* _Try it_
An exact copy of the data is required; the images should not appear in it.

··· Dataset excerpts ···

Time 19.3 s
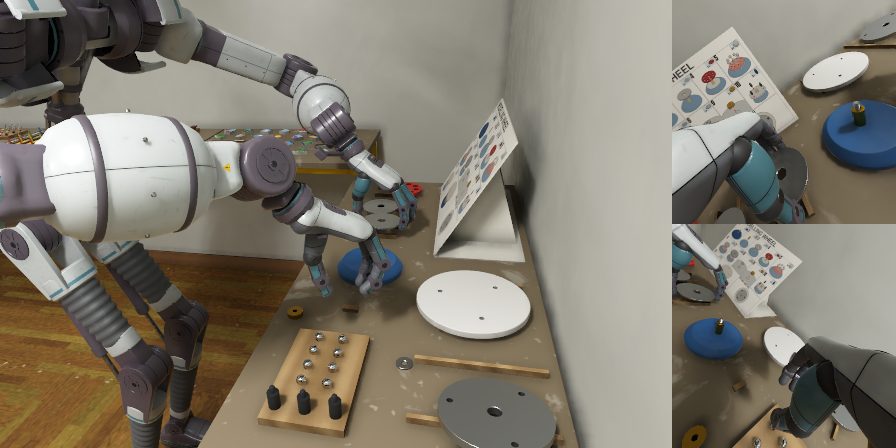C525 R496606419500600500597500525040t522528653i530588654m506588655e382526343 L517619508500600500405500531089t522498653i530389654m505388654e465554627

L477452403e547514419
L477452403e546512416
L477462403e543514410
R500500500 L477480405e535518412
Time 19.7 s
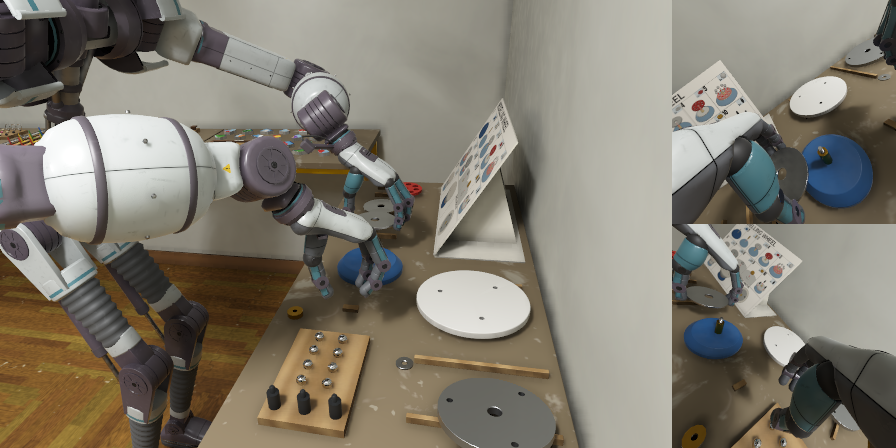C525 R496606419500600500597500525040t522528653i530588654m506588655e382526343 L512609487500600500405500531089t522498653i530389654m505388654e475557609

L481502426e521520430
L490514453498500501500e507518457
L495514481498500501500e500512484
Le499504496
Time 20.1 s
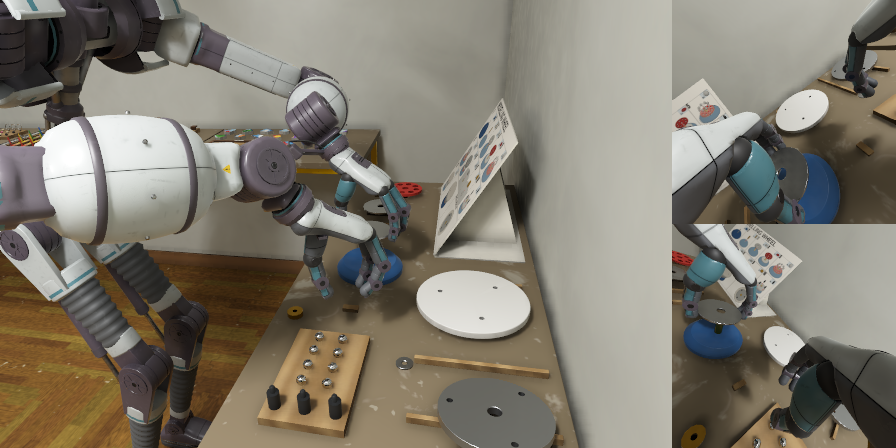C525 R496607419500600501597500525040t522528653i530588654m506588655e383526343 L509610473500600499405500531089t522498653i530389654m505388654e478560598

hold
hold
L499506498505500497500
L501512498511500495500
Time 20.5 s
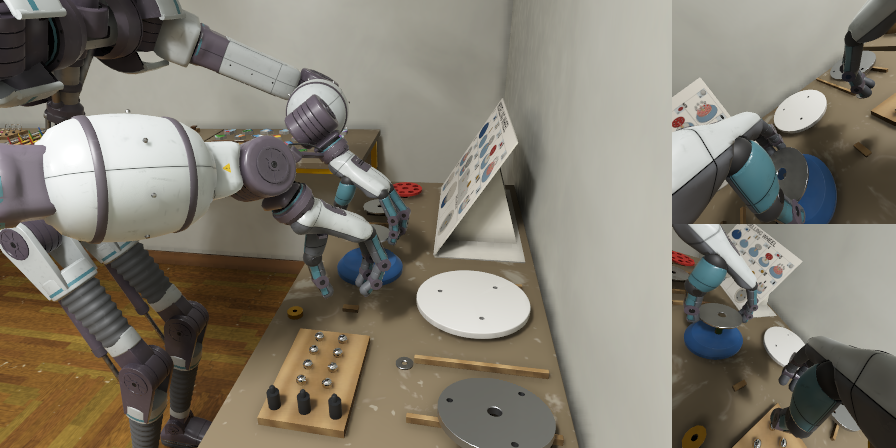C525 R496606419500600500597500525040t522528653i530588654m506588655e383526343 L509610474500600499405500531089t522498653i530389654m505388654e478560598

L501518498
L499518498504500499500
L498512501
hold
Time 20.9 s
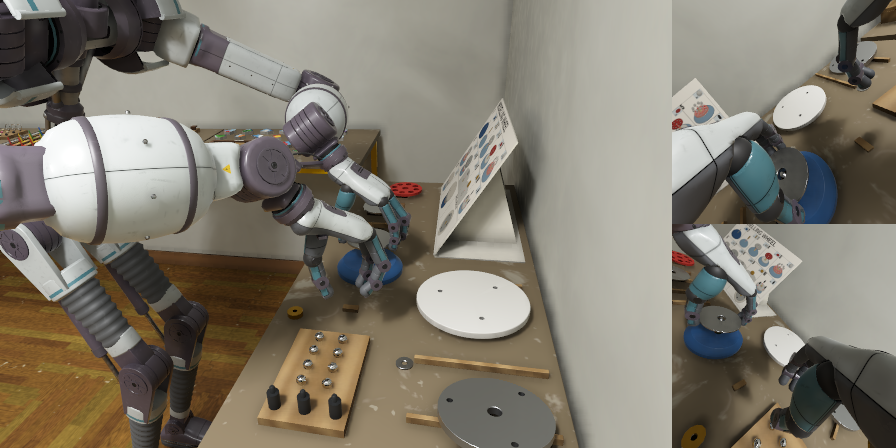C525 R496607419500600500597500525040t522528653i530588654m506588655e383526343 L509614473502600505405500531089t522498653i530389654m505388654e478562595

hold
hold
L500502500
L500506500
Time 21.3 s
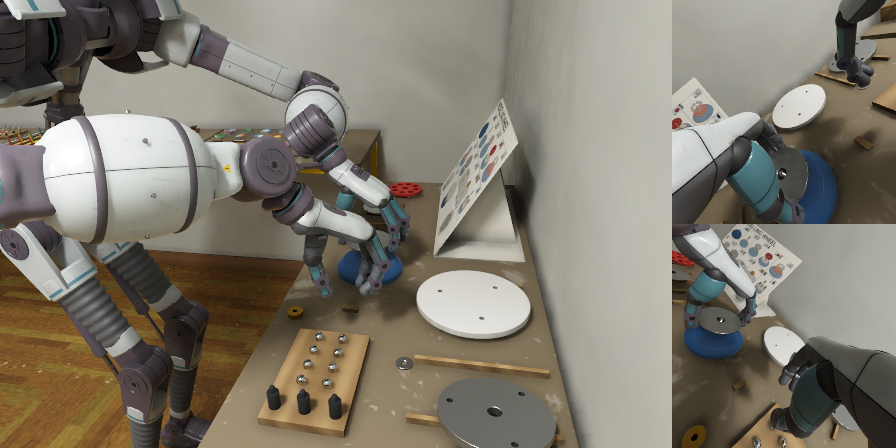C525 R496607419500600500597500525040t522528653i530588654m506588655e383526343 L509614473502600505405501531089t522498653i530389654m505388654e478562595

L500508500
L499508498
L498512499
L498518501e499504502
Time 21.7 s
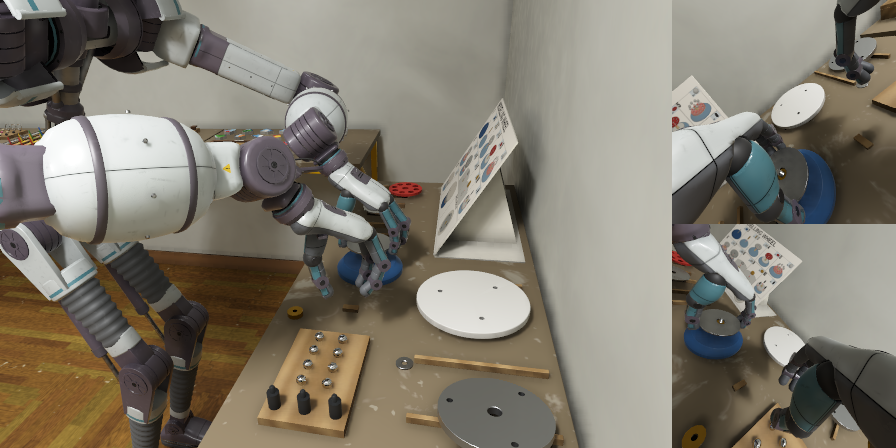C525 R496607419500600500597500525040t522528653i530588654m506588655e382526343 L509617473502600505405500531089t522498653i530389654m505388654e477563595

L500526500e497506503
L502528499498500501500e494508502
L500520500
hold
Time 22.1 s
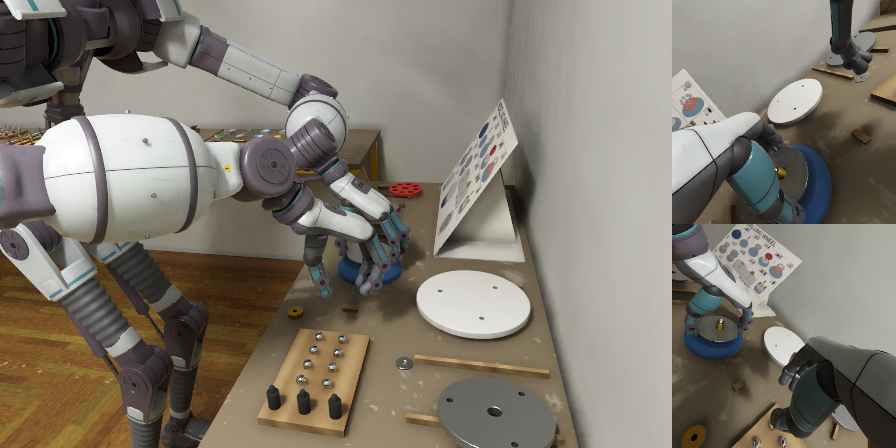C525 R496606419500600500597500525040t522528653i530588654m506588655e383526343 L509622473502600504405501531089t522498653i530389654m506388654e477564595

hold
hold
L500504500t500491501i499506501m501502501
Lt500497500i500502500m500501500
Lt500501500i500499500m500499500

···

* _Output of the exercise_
Time 19.3 s
C525 R496606419500600500597500525040t522528653i530588654m506588655e382526343 L517619508500600500405500531089t522498653i530389654m505388654e465554627

L477452403e547514419
L477452403e546512416
L477462403e543514410
R500500500 L477480405e535518412
Time 19.7 s
C525 R496606419500600500597500525040t522528653i530588654m506588655e382526343 L512609487500600500405500531089t522498653i530389654m505388654e475557609

L481502426e521520430
L490514453498500501500e507518457
L495514481498500501500e500512484
Le499504496
Time 20.1 s
C525 R496607419500600501597500525040t522528653i530588654m506588655e383526343 L509610473500600499405500531089t522498653i530389654m505388654e478560598

hold
hold
L499506498505500497500
L501512498511500495500
Time 20.5 s
C525 R496606419500600500597500525040t522528653i530588654m506588655e383526343 L509610474500600499405500531089t522498653i530389654m505388654e478560598

L501518498
L499518498504500499500
L498512501
hold
Time 20.9 s
C525 R496607419500600500597500525040t522528653i530588654m506588655e383526343 L509614473502600505405500531089t522498653i530389654m505388654e478562595

hold
hold
L500502500
L500506500
Time 21.3 s
C525 R496607419500600500597500525040t522528653i530588654m506588655e383526343 L509614473502600505405501531089t522498653i530389654m505388654e478562595

L500508500
L499508498
L498512499
L498518501e499504502
Time 21.7 s
C525 R496607419500600500597500525040t522528653i530588654m506588655e382526343 L509617473502600505405500531089t522498653i530389654m505388654e477563595

L500526500e497506503
L502528499498500501500e494508502
L500520500
hold
Time 22.1 s
C525 R496606419500600500597500525040t522528653i530588654m506588655e383526343 L509622473502600504405501531089t522498653i530389654m506388654e477564595

hold
hold
L500504500t500491501i499506501m501502501
Lt500497500i500502500m500501500
Lt500501500i500499500m500499500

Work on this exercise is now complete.